Le possibilità tecniche ci hanno costretto fino ad oggi a pensare i prodotti elettronici come degli schermi in cui guardare, delle finestre su un’altra realtà, o come oggetti che comunicano con noi facendoci vedere qualcosa. I nostri canali visivi con la nascita della televisione sono stati bombardati in modo esponenziale, costringendoci a preoccuparci di effetti come il sovraccarico cognitivo o information overload.
Il tema della visualizzazione rimane ad oggi centrale anche parlando di Quantified Self e si concentra nella domanda: come mostrare e quindi rendere utili i dati misurati dal corpo? Più che mai attuali sono difatti discipline come il data visualization, e il successo dei wearables è spesso legato alla qualità dell’app che li accompagnano. Questo modello tuttavia ci porta allo stesso problema a cui si accennava prima, ovvero quello di un overload di informazioni che già oggi rende la vita accompagnata da cellulari “a tutto schermo”, malsanamente piena di ripetute e dannose distrazioni.
Tuttavia oggi la tecnologia non ci sta più solo davanti agli occhi come prima, ma inizia ad appoggiarsi sulla nostra pelle.
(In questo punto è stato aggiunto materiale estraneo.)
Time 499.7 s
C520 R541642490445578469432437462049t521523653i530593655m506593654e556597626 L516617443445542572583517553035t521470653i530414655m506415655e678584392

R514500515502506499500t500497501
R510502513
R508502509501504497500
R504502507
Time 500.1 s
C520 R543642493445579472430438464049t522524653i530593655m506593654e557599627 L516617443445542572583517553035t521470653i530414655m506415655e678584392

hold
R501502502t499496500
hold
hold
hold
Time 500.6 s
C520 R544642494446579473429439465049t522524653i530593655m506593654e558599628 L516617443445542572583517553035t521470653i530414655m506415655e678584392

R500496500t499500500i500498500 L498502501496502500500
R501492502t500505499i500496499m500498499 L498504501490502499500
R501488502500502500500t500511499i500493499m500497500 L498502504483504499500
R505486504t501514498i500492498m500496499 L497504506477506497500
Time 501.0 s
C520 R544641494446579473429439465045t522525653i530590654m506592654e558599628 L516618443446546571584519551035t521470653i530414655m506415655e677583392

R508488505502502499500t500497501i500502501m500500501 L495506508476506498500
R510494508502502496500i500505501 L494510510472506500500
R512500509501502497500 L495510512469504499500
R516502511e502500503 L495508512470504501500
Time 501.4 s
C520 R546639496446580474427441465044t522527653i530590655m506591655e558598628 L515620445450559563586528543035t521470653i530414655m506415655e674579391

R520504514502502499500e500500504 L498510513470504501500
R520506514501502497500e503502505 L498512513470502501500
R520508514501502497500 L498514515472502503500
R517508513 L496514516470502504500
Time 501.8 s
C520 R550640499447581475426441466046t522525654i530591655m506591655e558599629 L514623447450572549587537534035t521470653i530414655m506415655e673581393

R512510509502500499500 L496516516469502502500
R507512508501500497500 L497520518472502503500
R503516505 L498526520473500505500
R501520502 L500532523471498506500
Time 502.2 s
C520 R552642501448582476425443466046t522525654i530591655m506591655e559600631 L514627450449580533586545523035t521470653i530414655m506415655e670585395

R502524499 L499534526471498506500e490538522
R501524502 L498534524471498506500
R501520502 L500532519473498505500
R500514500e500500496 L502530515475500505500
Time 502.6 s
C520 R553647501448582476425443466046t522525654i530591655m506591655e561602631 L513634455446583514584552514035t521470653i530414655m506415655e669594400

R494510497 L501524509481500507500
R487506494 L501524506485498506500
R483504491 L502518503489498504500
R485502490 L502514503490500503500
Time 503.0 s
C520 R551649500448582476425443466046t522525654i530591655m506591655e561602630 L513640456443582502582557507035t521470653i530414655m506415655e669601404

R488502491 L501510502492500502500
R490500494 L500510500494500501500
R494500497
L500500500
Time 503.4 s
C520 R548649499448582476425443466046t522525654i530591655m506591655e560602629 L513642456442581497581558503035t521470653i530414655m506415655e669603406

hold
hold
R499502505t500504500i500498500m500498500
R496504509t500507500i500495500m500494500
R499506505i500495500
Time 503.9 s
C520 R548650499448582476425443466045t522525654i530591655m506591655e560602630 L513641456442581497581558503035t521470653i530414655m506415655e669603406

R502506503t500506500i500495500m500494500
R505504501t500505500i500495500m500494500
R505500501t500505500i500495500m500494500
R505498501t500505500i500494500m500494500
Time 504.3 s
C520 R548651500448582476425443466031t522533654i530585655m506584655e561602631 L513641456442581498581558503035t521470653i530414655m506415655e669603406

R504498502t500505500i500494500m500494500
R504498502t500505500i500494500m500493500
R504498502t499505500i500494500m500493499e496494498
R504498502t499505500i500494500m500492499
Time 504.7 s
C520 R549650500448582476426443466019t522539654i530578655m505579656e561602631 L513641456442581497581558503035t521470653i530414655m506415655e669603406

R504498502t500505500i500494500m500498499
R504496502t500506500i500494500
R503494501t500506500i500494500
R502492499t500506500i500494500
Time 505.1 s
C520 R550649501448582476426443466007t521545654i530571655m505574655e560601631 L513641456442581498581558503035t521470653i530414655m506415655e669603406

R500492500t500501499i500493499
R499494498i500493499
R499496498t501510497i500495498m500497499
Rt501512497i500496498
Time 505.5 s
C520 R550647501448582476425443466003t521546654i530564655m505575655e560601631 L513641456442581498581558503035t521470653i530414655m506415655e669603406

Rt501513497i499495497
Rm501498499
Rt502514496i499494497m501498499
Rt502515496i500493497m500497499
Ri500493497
Questo cambio di paradigma apre a nuove ed inedite possibilità di interazione, che cambieranno per sempre il concetto di interfaccia.
All’interno del progetto Jawbone Exo Ecosystem, chi scrive cercava di sottolineare come il corpo umano, attraverso la sua sfera sensoriale, metta a disposizione una grande quantità di canali di comunicazione.
In molti casi, questi canali alternativi, arrivano ad essere anche molto più accurati della già sovraccaricata vista.
Tanto accurati quanto anche incredibilmente inutilizzati, per ora.
Se n’è accorata anche Apple che difatti ha montato un piccolo attuatore aptico nel suo Watch, capace, ad esempio, di far sentire sul polso di chi lo indossa il battito cardiaco di un’altra persona, o capace di indicare un itinerario stradale tramite piccole vibrazioni (quello che in Exo Ecosystem, già nel 2013 si era chiamato Sense GPS).
Queste nuove possibilità di interazione rimangono ancora del tutto inesplorate, ed anche in questo scenario il tema della responsabilità rimane fondamentale.